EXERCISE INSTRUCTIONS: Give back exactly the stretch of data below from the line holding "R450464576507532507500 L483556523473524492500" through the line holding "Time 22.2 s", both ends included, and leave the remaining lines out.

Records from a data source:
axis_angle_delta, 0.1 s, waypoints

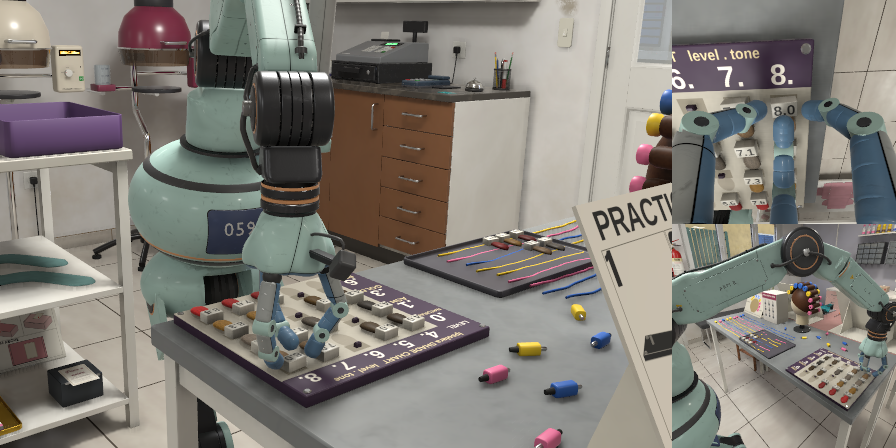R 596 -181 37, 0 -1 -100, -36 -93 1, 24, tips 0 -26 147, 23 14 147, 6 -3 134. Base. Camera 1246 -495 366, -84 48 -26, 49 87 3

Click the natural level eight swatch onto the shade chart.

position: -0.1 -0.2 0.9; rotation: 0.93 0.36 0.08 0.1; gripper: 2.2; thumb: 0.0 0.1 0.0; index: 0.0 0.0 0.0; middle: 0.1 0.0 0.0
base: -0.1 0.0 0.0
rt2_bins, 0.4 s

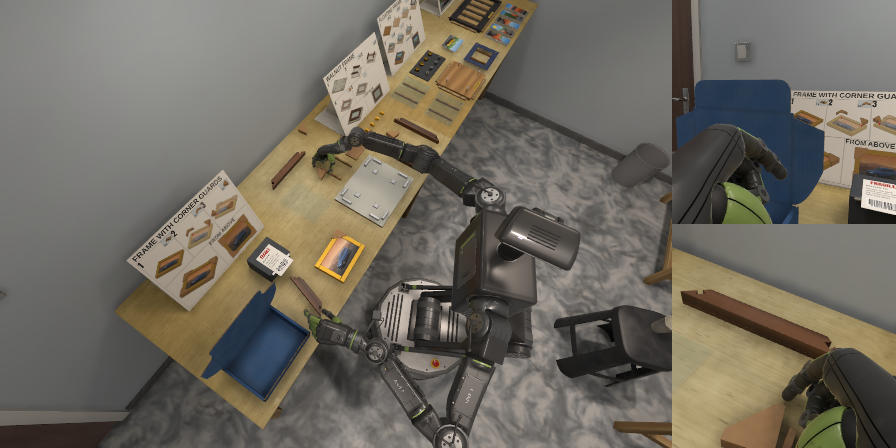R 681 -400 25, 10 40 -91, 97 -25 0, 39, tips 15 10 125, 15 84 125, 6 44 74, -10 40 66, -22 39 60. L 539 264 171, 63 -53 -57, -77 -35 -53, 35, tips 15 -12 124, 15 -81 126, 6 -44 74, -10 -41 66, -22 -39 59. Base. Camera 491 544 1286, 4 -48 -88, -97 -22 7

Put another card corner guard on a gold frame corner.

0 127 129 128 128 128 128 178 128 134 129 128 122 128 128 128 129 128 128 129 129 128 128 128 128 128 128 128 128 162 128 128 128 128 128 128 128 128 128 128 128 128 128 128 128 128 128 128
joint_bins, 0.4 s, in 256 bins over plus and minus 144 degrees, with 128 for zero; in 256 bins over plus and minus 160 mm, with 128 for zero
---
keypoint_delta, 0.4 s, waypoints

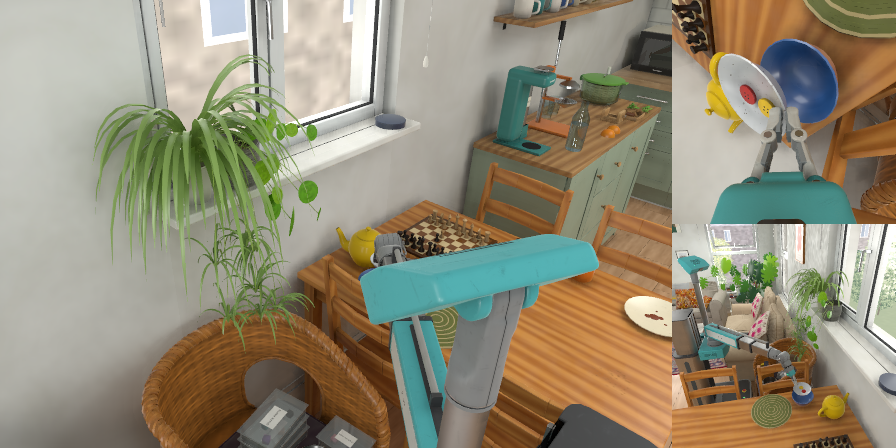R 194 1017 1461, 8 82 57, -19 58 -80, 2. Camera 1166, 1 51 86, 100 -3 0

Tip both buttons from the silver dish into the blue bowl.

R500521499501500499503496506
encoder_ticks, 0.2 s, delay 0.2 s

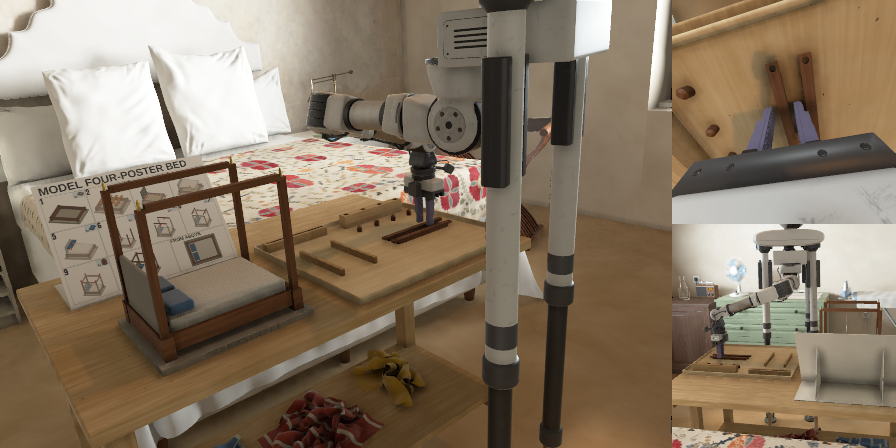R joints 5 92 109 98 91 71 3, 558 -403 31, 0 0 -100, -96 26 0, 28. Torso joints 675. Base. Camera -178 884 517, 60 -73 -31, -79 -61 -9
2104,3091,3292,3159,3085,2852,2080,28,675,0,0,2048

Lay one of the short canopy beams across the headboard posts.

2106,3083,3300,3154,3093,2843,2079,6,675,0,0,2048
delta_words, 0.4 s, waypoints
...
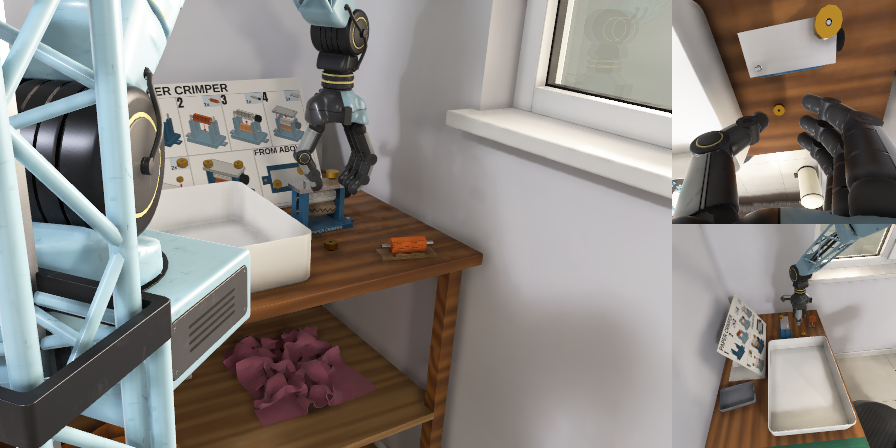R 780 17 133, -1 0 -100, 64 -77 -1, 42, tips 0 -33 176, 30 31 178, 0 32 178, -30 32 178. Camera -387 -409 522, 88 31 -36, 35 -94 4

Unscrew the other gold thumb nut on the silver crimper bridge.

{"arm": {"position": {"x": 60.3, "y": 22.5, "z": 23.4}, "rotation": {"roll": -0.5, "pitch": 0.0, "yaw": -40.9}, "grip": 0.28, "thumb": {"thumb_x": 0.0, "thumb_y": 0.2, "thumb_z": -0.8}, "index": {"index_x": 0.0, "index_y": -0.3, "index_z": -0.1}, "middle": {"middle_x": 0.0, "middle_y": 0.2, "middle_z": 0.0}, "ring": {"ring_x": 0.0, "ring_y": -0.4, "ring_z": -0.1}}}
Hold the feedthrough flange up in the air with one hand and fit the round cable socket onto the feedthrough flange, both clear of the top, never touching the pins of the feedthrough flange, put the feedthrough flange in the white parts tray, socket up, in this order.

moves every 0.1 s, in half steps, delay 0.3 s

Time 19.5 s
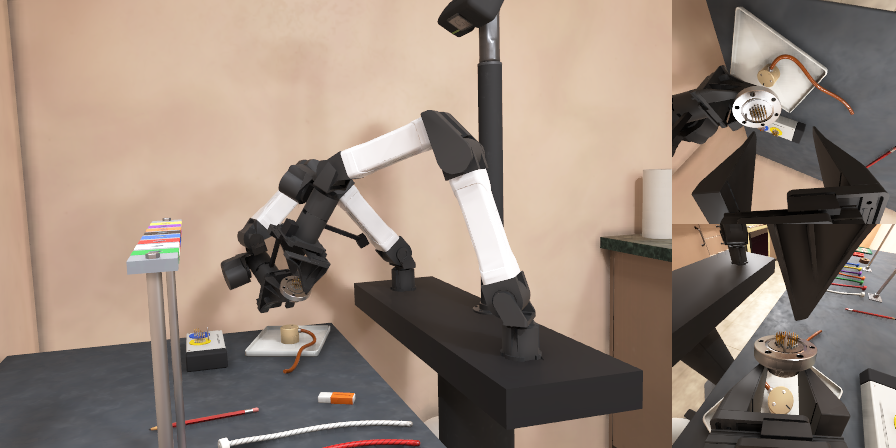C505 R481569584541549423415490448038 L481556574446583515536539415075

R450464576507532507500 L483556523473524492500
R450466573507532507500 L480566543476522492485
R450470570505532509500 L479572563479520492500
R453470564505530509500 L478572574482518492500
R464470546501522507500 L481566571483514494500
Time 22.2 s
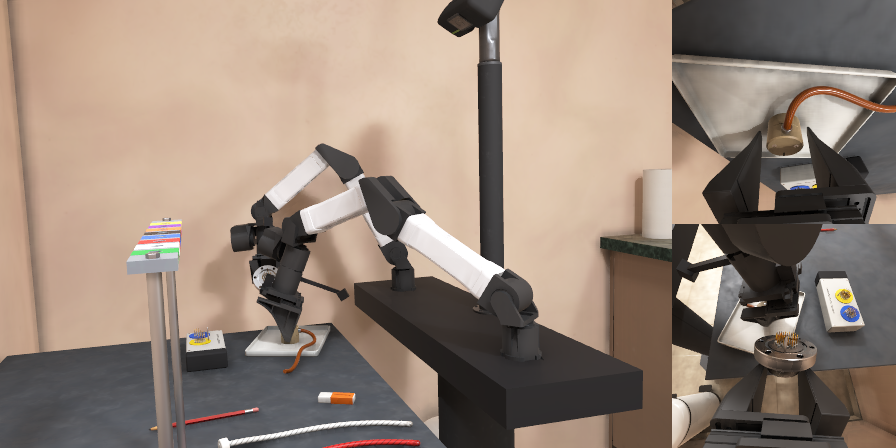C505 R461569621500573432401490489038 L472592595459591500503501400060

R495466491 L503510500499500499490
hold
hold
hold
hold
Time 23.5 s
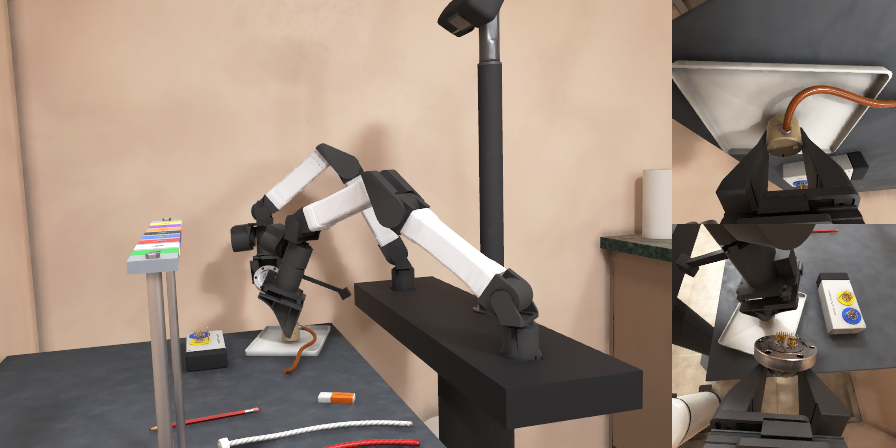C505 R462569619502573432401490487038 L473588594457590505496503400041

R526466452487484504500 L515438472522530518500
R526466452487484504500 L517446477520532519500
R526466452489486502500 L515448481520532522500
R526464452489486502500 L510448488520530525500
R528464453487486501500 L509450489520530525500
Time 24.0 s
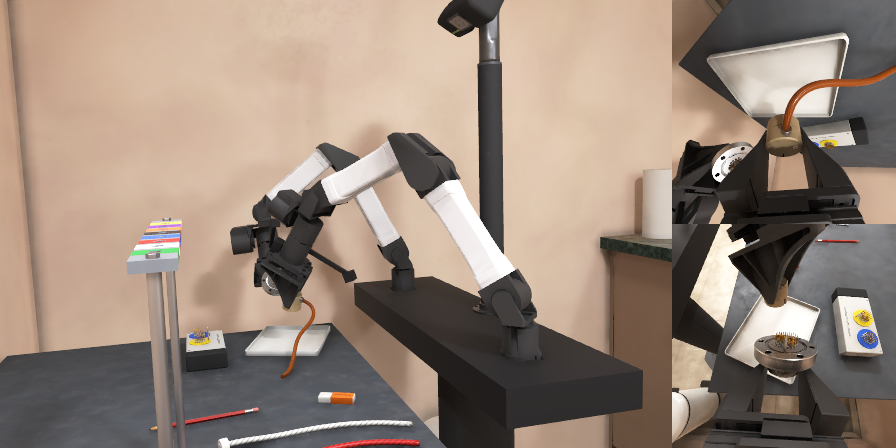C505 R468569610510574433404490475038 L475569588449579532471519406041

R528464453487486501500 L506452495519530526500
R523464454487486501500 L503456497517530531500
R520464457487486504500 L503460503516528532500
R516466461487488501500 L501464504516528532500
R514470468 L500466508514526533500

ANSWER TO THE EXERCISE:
R450464576507532507500 L483556523473524492500
R450466573507532507500 L480566543476522492485
R450470570505532509500 L479572563479520492500
R453470564505530509500 L478572574482518492500
R464470546501522507500 L481566571483514494500
Time 22.2 s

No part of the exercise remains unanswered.